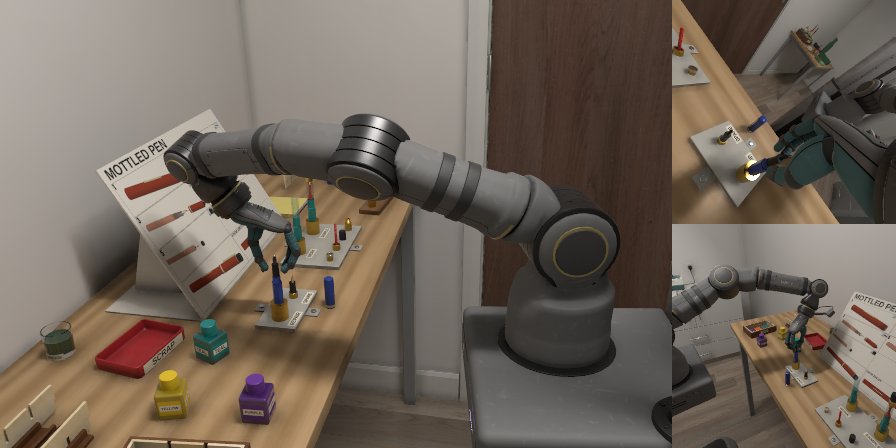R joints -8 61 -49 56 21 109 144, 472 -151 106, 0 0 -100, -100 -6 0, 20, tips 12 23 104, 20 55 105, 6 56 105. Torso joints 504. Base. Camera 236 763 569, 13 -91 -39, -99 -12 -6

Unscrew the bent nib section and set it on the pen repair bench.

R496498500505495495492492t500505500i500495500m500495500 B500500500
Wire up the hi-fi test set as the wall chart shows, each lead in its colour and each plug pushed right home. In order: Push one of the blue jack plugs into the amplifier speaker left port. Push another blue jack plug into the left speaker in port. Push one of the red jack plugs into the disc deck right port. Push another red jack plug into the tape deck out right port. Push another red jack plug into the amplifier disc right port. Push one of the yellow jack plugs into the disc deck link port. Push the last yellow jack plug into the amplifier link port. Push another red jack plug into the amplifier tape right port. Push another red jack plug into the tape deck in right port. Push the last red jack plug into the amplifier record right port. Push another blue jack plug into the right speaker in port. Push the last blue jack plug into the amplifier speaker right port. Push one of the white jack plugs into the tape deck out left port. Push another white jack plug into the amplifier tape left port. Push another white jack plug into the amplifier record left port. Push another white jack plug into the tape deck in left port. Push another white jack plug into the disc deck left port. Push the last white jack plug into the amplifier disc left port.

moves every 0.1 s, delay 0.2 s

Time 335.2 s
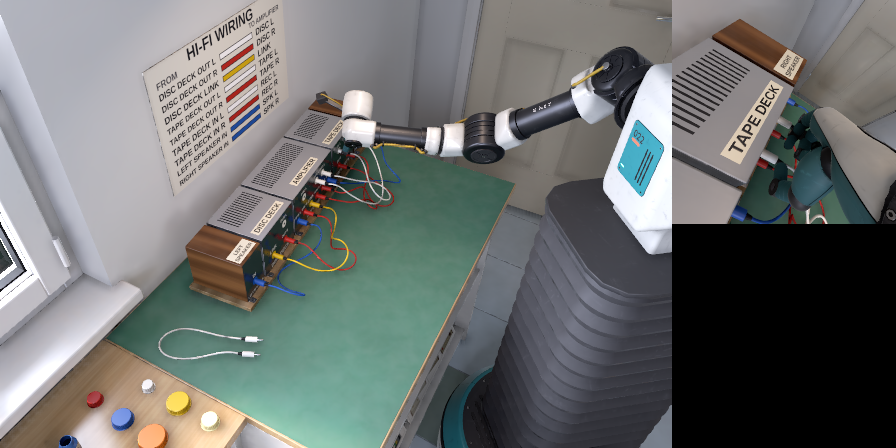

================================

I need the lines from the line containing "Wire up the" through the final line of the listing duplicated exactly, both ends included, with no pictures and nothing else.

Wire up the hi-fi test set as the wall chart shows, each lead in its colour and each plug pushed right home. In order: Push one of the blue jack plugs into the amplifier speaker left port. Push another blue jack plug into the left speaker in port. Push one of the red jack plugs into the disc deck right port. Push another red jack plug into the tape deck out right port. Push another red jack plug into the amplifier disc right port. Push one of the yellow jack plugs into the disc deck link port. Push the last yellow jack plug into the amplifier link port. Push another red jack plug into the amplifier tape right port. Push another red jack plug into the tape deck in right port. Push the last red jack plug into the amplifier record right port. Push another blue jack plug into the right speaker in port. Push the last blue jack plug into the amplifier speaker right port. Push one of the white jack plugs into the tape deck out left port. Push another white jack plug into the amplifier tape left port. Push another white jack plug into the amplifier record left port. Push another white jack plug into the tape deck in left port. Push another white jack plug into the disc deck left port. Push the last white jack plug into the amplifier disc left port.

moves every 0.1 s, delay 0.2 s

Time 335.2 s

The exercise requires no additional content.